Kalp yetersizliği gelişimi normal şartlar altında beklenilmez . Şayet altta yatan bir kalp kapak rahatsızlığı veya ritm bozukluğu  var ise kalp yetersizliği gebeliğin etkisi ile ortaya çıkabilir. Bu nedenle gebelik isteyen bayanların kalp ve damar sağlığı açısından kontrol edilmeleri tavsiye edilir. Doğuştan gelen bazı rahatsızlıklar ve kapak hastalıkları  bu kontroller esnasında ortaya çıkartılabilir ve erken dönemde önlemler alınabilir. 

Bu durumların dışında oldukça nadir görülen gebelik kardiyomyopatisi denilen (kalp kası hastalığı) maalesef oluşabilmektedir. Nedeni tam olarak aydınlatılamamış olmasına rağmen genetik olarak yatkınlığı olan insanların gebelikteki hormonal ve fizyolojik değişimler nedeni ile kalp kaslarında zayıflama sonucu bu hastalığın ortaya çıktığı düşünülmektedir. Bir çok hastada şikayetler ve bulgular gebelik sonlandıktan sonra ilerleyen zamanda kendiliğinden düzelebilmektedir.
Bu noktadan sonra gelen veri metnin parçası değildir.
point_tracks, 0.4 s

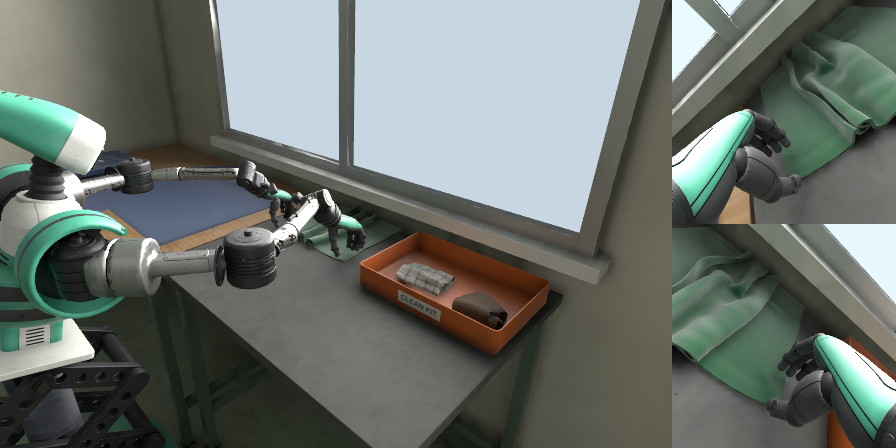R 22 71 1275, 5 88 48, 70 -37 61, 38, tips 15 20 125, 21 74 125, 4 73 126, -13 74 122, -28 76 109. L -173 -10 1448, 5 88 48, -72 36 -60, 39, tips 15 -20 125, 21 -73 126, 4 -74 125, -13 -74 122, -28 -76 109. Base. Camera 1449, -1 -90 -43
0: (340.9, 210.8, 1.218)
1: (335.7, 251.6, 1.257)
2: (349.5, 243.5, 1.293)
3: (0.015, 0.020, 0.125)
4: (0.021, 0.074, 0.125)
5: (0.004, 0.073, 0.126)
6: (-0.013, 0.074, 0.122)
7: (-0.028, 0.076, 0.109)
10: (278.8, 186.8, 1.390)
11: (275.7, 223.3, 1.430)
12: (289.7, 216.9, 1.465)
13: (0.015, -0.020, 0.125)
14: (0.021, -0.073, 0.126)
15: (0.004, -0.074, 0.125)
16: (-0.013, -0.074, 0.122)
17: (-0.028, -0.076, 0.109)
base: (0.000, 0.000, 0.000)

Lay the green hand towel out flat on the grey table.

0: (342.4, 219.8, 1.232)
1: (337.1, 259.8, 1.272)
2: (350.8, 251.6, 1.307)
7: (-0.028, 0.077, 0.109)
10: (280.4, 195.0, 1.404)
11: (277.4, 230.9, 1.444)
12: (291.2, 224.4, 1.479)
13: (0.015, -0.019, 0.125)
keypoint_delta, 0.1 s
Çok düşük ihtimalli bir hasta grubunda ise kalp yetersizliği kalıcı hale gelebilmektedir.

Varis oluşumu özellikle ayaklarda belirgindir. Hormonal etkilerin damarları genişletmesi , artan kan hacmi ve büyüyen ana rahminin kitle etkisi ile karın içi damarlara baskı uygulaması ve bunun sonucu  toplardamar kan akımının yavaşlaması varis oluşumuna neden olur.  Sıklıkla ayaklarda oluşsada bünyesel olarak yatkın olan gebelerde genital bölgeye doğru yayılan varis oluşumlarıda görülebilir. Tedavisi sıklıkla konservatif yaklaşımlar gerektirir. Bası çoraplarının giyilmesi önemlidir. Yine periodik takipler ile damar içinde pıhtı oluşup oluşmadığı (Derin Ven Trombozu) kontrol edilmelidir. Şayet DVT oluşursa ilaç ve kan sulandırıcılar ile müdahele etmek gerekmektedir. Yine varisli damarlar olmasa bile bazı gebelerde hormonal değişim ve kan akımının engellenmesine bağlı olarakta DVT oluşabilmektedir. Erken ve etkili tedavi şarttır. 

Gebe olan bayanların düzenli olarak takiplerini ve kontrollerini yaptırmaları çok önemlidir. Kan basıncı ölçülmesi, kalp ritminin kontrol edilmesi önem taşır. Nefes darlığı ve çabuk yorulma , ayaklarda şişme gebelikte sık görülen şikayetler olsada düzenli takip ve hekim kontrolünde şikayetlerin görülmesi ve değerlendirilmesi önemlidir. Yine gebelikte beslenmeye çok dikkat etmek gerekir. Alınan gıdaların nitelikli olmasına özen gösterilmesi gerekir. Aşırı kilo alımından mutlak suretle kaçınılması gerekmektedir. Unutulmamalıdırki obesite tek başına kalp ve damar hastalıkları için bir risk faktörüdür.